Eleana, seorang perempuan yang dulu pernah akrab sekali. Bahkan aku pernah menulis puisi untuknya soal kedekatan kami. Bait terakhir dari puisi itu kira-kira seperti ini:
Kita semakin tak beda dengan semoga dan amin
Kau semoga aku amin; atau sebaliknya
Tetapi yang pasti tidak ada semoga yang sempurna tanpa amin.
Sekarang masing-masing kami bersikeras menahan dera-dera kenyataan. Menghindari perjumpaan empat mata—memang kami tidak akan pernah berjumpa lagi—sambil tetap membiarkan sebagian dari diri berubah pelan-pelan. Menata bagian dari diri yang berantakan tanpa memaksakan apa yang sudah jadi urusan semesta.
***
Aku tidak mungkin salah ingat. Dulu, ketika masih dalam masa kuliah, Eleana paling sering menemani aku ke Gramedia. Sekalipun berjam-jam, ia selalu bersedia menunggu. Jarang menuntut agar segera pulang.
Kami pernah menghabiskan sekitar enam jam lamanya di Gramedia. Aku berkeliling dari satu rak buku ke rak yang lain. Memegang sekaligus membaca beberapa sinopsis.
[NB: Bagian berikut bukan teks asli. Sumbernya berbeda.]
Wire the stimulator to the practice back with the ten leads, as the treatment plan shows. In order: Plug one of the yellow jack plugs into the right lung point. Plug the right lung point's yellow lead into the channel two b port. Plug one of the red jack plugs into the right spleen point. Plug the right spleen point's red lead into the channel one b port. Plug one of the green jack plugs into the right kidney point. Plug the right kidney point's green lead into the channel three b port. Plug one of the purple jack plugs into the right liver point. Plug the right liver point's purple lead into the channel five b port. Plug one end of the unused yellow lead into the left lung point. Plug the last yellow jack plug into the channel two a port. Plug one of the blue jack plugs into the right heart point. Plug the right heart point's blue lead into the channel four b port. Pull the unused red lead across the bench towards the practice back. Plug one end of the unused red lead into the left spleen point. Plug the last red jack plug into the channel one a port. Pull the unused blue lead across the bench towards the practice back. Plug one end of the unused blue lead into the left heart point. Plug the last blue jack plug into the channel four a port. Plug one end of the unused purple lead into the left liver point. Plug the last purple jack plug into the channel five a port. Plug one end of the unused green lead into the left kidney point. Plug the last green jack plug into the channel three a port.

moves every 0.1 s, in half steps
Sementara Eleana berjalan di sebelahku tanpa banyak bicara.
“Ini salah satu buku yang ditulis oleh penulis favoritku.” Aku memulai pembicaraan sambil memegang sebuah buku edisi hard cover.
Spontan Eleana menoleh ke arahku.
“Judulnya apa? Siapa yang menulisnya?”
“Melipat Jarak. Karya Sapardi,” jawabku singkat.
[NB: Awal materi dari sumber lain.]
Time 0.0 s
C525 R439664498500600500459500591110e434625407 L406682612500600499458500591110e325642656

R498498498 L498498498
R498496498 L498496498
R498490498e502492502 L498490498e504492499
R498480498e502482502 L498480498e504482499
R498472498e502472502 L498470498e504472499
“Kovernya bagus. Aku suka,” kata Eleana sembari mengambil buku tersebut dari tanganku.
“Blurb-nya juga bagus. Tiap kata selalu padat makna. Sapardi memang ahlinya puisi,” balasku.
“Blurb artinya apa?” tanya Eleana sambil pandangannya tak berpaling dari buku yang tengah ia pegang.
“Blurb sederhananya seperti sinopsis. Kalau sinopsis biasanya terdapat pada kover belakang novel dan buku cerita umumnya. Sinopsis biasanya merupakan ringkasan cerita dalam novel. Sementara blurb umumnya ada pada kover belakang buku kumpulan puisi seperti ini. Blurb bukan ringkasan cerita tetapi bisa berupa testimoni. Kadang berupa kutipan yang dikutip dari isi buku. Misalnya pada kover belakang buku kumpulan puisi biasanya terdapat kutipan puisi. Sinopsis dan blurb dibuat dengan tujuan yang persis sama; untuk menarik minat pembaca,” aku menjelaskan
“Paham?” lanjutku setelah Eleana tak memberi respons padahal aku sudah menjelaskan panjang lebar soal blurb dan sinopsis.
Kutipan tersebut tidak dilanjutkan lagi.